Best Practices for Lab Data Integrity and Security

Keeping your lab and its valuable data protected is at the heart of any lab manager’s role

Lauren Everett

At the core of any scientific organization—from pharmaceutical manufacturers to academic research labs—is data. Laboratory leaders use diverse sets of data on a daily basis, from data generated by basic research experiments, to analyzing financial data to make informed business decisions. Regardless of the type of data being produced and analyzed in a lab, it must be trustworthy and accurate. Ensuring data integrity and security promotes a positive lab culture, protects the lab’s reputation, and drives business growth.

What is data integrity?

Data integrity is a broad term, commonly defined as the “maintenance of, and the assurance of, data accuracy and consistency over its entire life cycle.” There are a variety of factors that can lead to data integrity failures, ranging from accidental human error, improperly-followed standard operating procedures, lack of training, or in the worst-case scenario, intentional misrepresentation of the data. As the leader of the lab, it is a key duty to establish an organizational culture that promotes good practices, ethical work processes, and a passion for the mission of the organization. The lab staff looks to those at the highest levels of the organization to set standards, so lab managers should lead by example by making data integrity a core value. This can be done through proper and continuous training of staff, by demonstrating transparent communication in everyday conversations, and organizing data integrity audits to keep everyone accountable for their work.
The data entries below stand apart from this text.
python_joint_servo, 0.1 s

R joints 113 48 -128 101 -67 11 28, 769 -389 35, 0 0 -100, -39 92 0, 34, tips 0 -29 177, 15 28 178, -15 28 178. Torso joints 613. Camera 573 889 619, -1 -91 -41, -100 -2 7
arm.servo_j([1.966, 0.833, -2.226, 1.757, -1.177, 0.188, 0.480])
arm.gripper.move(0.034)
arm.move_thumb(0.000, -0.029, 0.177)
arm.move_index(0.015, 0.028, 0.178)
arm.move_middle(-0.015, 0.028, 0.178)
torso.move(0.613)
Pharmaceutical manufacturers, third-party testing labs, and similar quality control facilities are typically first-of-mind when thinking about the importance of data integrity, as these companies carry the burden of ensuring that only safe and healthy products are on the market, but the reliability of data is paramount in any lab setting. The FDA states that data needs to meet certain fundamental criteria to be considered quality data. Labs can refer to the ALCOA principles when developing strategies for data integrity. ALCOA stands for: Attributable; Legible; Contemporaneous; Original; and Accurate. Since the FDA introduced these principles, four more have been added to create the ALCOA+ principles: Complete; Consistent; Enduring; and Available.

ALCOA+ Principles

On the business side, the financial reasons to ensure data integrity and compliance are clear—a lab could spend a substantial amount of money and effort if experiments need to be repeated, in addition to time and productivity loss. Additionally, if your lab successfully implements clear and strict compliance strategies, you will stand out among other competitors as a trusted resource.

As the digitalization of labs continues to expand, organizations generate and collect massive amounts of data. While big data analysis can offer much more insight and information, it requires accurate and substantiated data to have value. After all, what is the point of hiring talented scientists, training them to excel, and investing in sophisticated equipment, just to risk it all due to poor-quality data?
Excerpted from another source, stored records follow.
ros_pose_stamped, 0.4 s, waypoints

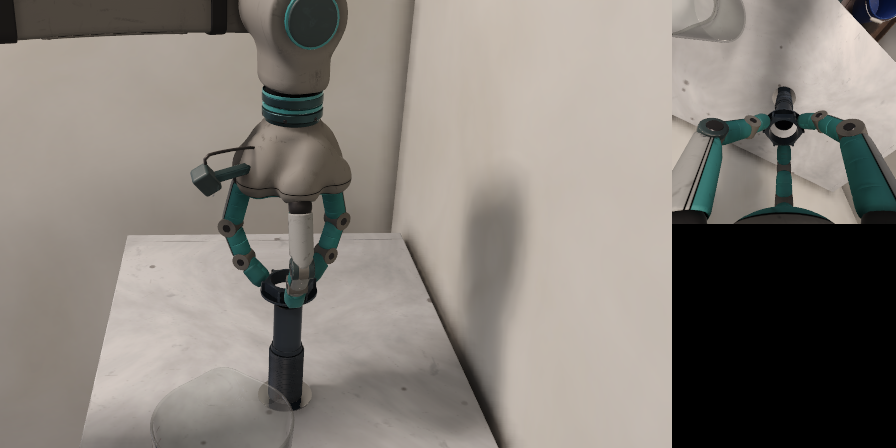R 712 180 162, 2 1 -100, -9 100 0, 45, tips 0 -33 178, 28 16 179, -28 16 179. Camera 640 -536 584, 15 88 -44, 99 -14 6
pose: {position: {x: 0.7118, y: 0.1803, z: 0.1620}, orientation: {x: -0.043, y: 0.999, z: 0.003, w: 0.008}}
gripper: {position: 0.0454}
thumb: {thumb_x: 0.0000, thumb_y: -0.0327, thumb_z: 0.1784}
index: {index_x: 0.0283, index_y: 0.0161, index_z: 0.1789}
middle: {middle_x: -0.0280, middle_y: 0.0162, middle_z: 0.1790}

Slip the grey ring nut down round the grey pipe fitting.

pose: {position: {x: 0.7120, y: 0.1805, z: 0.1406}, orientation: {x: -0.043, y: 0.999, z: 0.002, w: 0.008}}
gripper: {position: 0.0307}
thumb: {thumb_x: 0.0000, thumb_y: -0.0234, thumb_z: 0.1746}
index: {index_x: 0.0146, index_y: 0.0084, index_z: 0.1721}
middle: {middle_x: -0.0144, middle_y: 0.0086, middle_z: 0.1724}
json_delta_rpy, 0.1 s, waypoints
Data integrity tools and software

Electronic lab notebooks (ELN) and laboratory information management systems (LIMS) are two popular solutions to help ensure data integrity. Some benefits of these tools include automatic data capture, easy-to-read data and metadata, the ability to maintain an audit trail for all records, and keeping data in one central place, as opposed to different platforms. Software packages are now available that take the capabilities of ELN and LIMS a step further. These software platforms can integrate with common benchtop instruments like balances or pH meters to provide users step-by-step workflow guidance, and have options to enhance security.

What is data security?

Data security complements data integrity, and is known as “protecting data from unauthorized parties.” In a lab setting, unauthorized parties could refer to both internal staff and external sources. 
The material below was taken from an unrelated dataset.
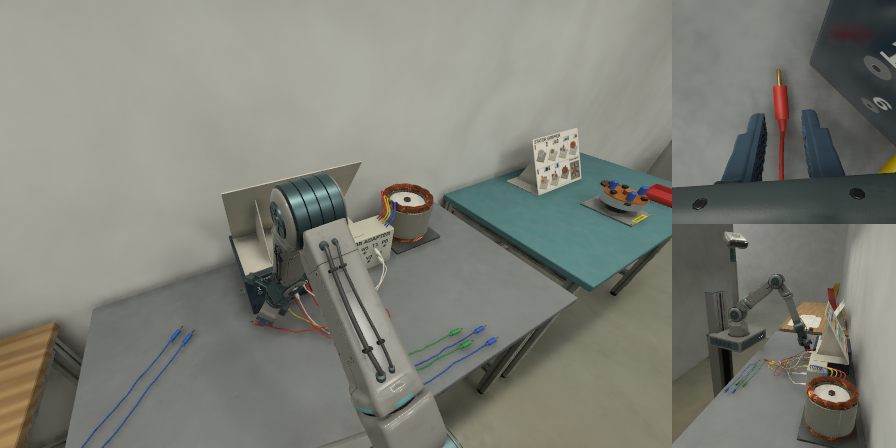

There are three main areas of the lab that need to be considered when evaluating your organization’s level of data security, the first of which is hardware security. Common vulnerable factors to consider include instruments that may be connected to a network or have the capability of being monitored remotely, outdated operating systems, and outdated anti-virus software. Network security could also be at risk, whether you use an internal network, or an external, cloud-based software. Application security is another area to consider—does your organization have written policies for creating and safeguarding passwords? In addition to strong passwords, two-factor authentication is a smart way to prevent data breaches. When using two-factor authentication, users input the password as usual, and are asked to enter a code that is sent to a separate device or smartphone.

Developing a collaborative relationship with your organization’s IT team is an ideal first step to confirm that all aspects of the lab are protected, and to prevent major breaches or issues. 

It is important that lab leaders don’t forget about lab staff as potential areas of vulnerability when it comes to breaches and hacks. Personal devices and phones can be used as an entry point for hackers to enter a network, and human error is often the cause of cybersecurity issues. All staff should be trained to identify potential threats and practice proper security measures

This series will go into greater detail on each of the above topics, and offer tips and solutions that laboratory leaders can immediately implement to safeguard their organization’s valuable information.